Table 1 Conversion of discrete vaccine willingness Likert score to continuous probability of getting vaccinated.

Selection of the behavioral parameters \(\lambda\) and p(0)

Once we generated target steady-state probabilities \(p^\star\) as explained above, we selected the individual parameters in our network so that the network dynamics converge to the steady-state vaccination probability \(\overline{p}\) that is the closest possible to \(p^\star\) in the least square sense. Namely,

$$\begin{aligned}&\underset{\lambda ,p(0)}{\min } \left\| \overline{p} - p^\star \right\| ^2 \end{aligned}$$
(6a)
$$\begin{aligned}&\mathrm {subject \ to}\nonumber \\&0\le p_i(0) \le 1,\qquad \qquad \quad \ \ \ \, i=1,\ldots ,n, \end{aligned}$$
(6b)
$$\begin{aligned}&\lambda ^\mathrm {T}\mathbbm {1}_n =\rho n,\quad 0\le \lambda _i\le 1,\quad i=1,\ldots ,n, \end{aligned}$$
(6c)
$$\begin{aligned}&\frac{\lfloor 5 p^\star _i\rfloor }{5} < \overline{p}_i\le \frac{\lceil 5 p^\star _i\rceil }{5},\qquad \quad \, i=1,\ldots ,n, \end{aligned}$$
(6d)
$$\begin{aligned}&\overline{p}=(I_n-\Lambda W)^{-1}(I_n-\Lambda )p(0), \end{aligned}$$
(6e)

where \(\lfloor \cdot \rfloor\) and \(\lceil \cdot \rceil\) map a real number to its previous or next integer, respectively, and \(\mathbbm {1}_n\) is the vector of all ones.
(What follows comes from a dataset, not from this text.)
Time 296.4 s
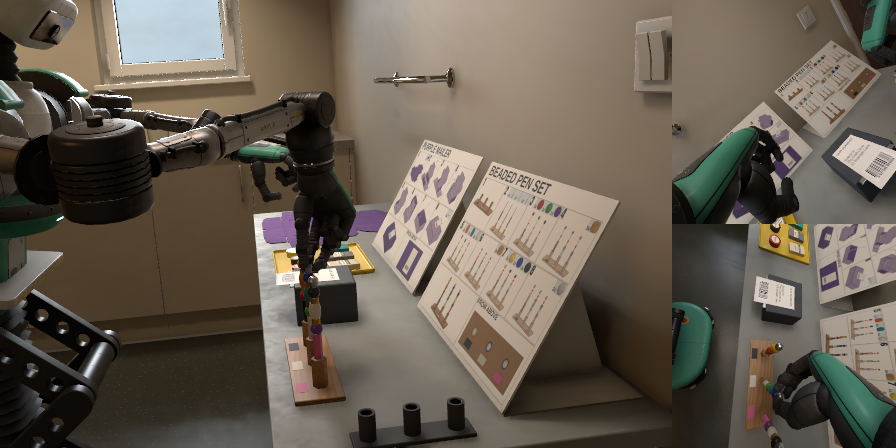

Notice that the set of enforced constraints (6b)–(6e) guarantee that the outcome of the optimization is meaningful. Indeed, constraint (6b) guarantees that the probabilities lie in [0, 1], (6c) that the average susceptibility to the neighbors’ opinion is \(0<\rho <1\) and the individual susceptibilities belong to [0, 1], whereas (6d) enforces that if \(p_i^\star \in r_j\), then also \(\bar{p}_i\in r_j\), that is, each agents stays in the target class identified by \(p^\star\). Finally, constraint (6e) ensures that the steady-state values \(\bar{p}\) are compatible with the dynamics (4). In all our numerical analysis, we selected the largest value of \(\rho\) for which problem (6) admits a solution, that is, \(\rho =0.58\). However, our main results would still hold for lower values of \(\rho\), see Supplementary Information S2 for further details.
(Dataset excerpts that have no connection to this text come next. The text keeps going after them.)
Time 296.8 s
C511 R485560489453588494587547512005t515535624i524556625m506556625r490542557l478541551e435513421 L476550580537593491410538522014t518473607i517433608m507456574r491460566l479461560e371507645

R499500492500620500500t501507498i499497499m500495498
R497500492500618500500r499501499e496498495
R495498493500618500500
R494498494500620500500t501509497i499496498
Incorporating the effect of pro-vaccine campaigns

Once the model has been tuned following the steps described above, we used it to test the effect of alternative pro-vaccine campaigns. According to the Friedkin-Johnsen model, the individuals can neither change their own belief nor their susceptibility, thereby in the time-scale of a campaign we can only act on the social interaction term \(\lambda W p(k)\) in (4). Specifically, we model the effect of the vaccination campaign on agent i as the addition of a virtual neighbor l whose probability \(p_l\) of being vaccinated is equal to 1 for all k. Agent i will weigh the opinion of this virtual agent proportionally to the intensity of the vaccination campaign. In formal terms, Eq. (4) modifies as

$$\begin{aligned} p(k+1)=\Lambda \Big ( (I_n-\alpha \Delta ) W p(k)+\alpha \delta p_l \Big ) + (I_n-\Lambda ) p(0), \end{aligned}$$
(7)

where \(\delta =[\delta _1,\ldots ,\delta _n]^\mathrm {T}\), with \(\delta _i\) being 1 if node i is targeted by the campaign, and 0 otherwise, \(\Delta =\mathrm {diag}\{\delta \}\), \(0\le \alpha \le 1\) quantifies the intensity of the vaccination campaign, \(p_l=1\) is the vaccination probability the campaign is targeting, and we set \(p(0)=\bar{p}\). Namely, \(\alpha =0\) corresponds to no effect, whereas \(\alpha =1\) to the agents disregarding the opinion of the other neighbors, and only considering the that of the virtual neighbor l. The same approach can be used to incorporate the effect of hoaxes and misinformation, just by setting \(p_l\) to zero.